Learning Context Matters: Measuring and Diagnosing Personalization Gaps in LLM-Based Instructional Design
Johaun Hatchett, Debshila Basu Mallick, Brittany C. Bradford, Richard G. Baraniuk
TL;DR
This paper tackles whether providing Learning Context (LC) to LLM-based tutors yields truly personalized instruction. It introduces the Personalization Policy Probe (P$^3$), a framework that generates psychometrically grounded LC probes, formalizes instructional design as a policy, and uses expert judgments to measure alignment and learner-centeredness via metrics like Total Variation Distance and policy expectations. Case studies with GPT-5.2 show that LC nudges instructional planning toward learner-centered strategies and closer to expert policies, but substantial gaps and misalignment remain, including ignored or spuriously influential learner features. The work provides a principled basis for evaluating LC-aware tutoring and motivates targeted improvements in learner prioritization, pedagogical model tuning, and LC engineering to achieve expert-like personalization at scale.
Abstract
The adoption of generative AI in education has accelerated dramatically in recent years, with Large Language Models (LLMs) increasingly integrated into learning environments in the hope of providing personalized support that enhances learner engagement and knowledge retention. However, truly personalized support requires access to meaningful Learning Context (LC) regarding who the learner is, what they are trying to understand, and how they are engaging with the material. In this paper, we present a framework for measuring and diagnosing how the LC influences instructional strategy selection in LLM-based tutoring systems. Using psychometrically grounded synthetic learning contexts and a pedagogically grounded decision space, we compare LLM instructional decisions in context-blind and context-aware conditions and quantify their alignment with the pedagogical judgments of subject matter experts. Our results show that, while providing the LC induces systematic, measurable changes in instructional decisions that move LLM policies closer to the subject matter expert policy, substantial misalignment remains. To diagnose this misalignment, we introduce a relevance-impact analysis that reveals which learner characteristics are attended to, ignored, or spuriously influential in LLM instructional decision-making.
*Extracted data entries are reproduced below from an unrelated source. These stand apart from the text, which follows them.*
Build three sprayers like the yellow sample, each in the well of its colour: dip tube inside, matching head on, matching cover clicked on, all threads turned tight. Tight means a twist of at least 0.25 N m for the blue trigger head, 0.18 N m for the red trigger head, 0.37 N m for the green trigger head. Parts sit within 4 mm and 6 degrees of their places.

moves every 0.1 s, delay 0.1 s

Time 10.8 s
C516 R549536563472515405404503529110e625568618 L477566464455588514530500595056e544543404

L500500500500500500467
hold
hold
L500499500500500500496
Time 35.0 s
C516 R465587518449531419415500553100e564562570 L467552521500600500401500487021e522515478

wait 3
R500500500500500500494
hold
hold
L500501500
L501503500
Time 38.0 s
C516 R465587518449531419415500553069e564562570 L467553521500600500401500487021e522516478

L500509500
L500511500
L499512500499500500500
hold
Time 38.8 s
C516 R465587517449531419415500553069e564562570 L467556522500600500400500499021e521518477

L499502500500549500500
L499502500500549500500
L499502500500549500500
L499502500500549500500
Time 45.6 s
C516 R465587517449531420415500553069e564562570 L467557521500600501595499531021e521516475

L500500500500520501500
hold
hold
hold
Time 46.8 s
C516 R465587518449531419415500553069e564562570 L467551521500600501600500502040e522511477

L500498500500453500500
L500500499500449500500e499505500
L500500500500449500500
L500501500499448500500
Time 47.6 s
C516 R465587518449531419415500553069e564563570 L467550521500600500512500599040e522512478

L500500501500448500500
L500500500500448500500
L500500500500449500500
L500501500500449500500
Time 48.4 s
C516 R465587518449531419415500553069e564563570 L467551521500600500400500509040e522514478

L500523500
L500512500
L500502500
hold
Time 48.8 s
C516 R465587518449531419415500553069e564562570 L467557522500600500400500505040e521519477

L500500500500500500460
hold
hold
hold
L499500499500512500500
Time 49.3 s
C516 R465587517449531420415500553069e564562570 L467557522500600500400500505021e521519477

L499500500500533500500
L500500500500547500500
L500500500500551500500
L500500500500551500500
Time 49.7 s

This analysis, conducted in collaboration with subject matter experts, demonstrates that LC materially shapes LLM instructional planning but does not reliably induce pedagogically appropriate personalization. Our results enable principled evaluation of context-aware LLM systems and provide a foundation for improving personalization through learner characteristic prioritization, pedagogical model tuning, and LC engineering.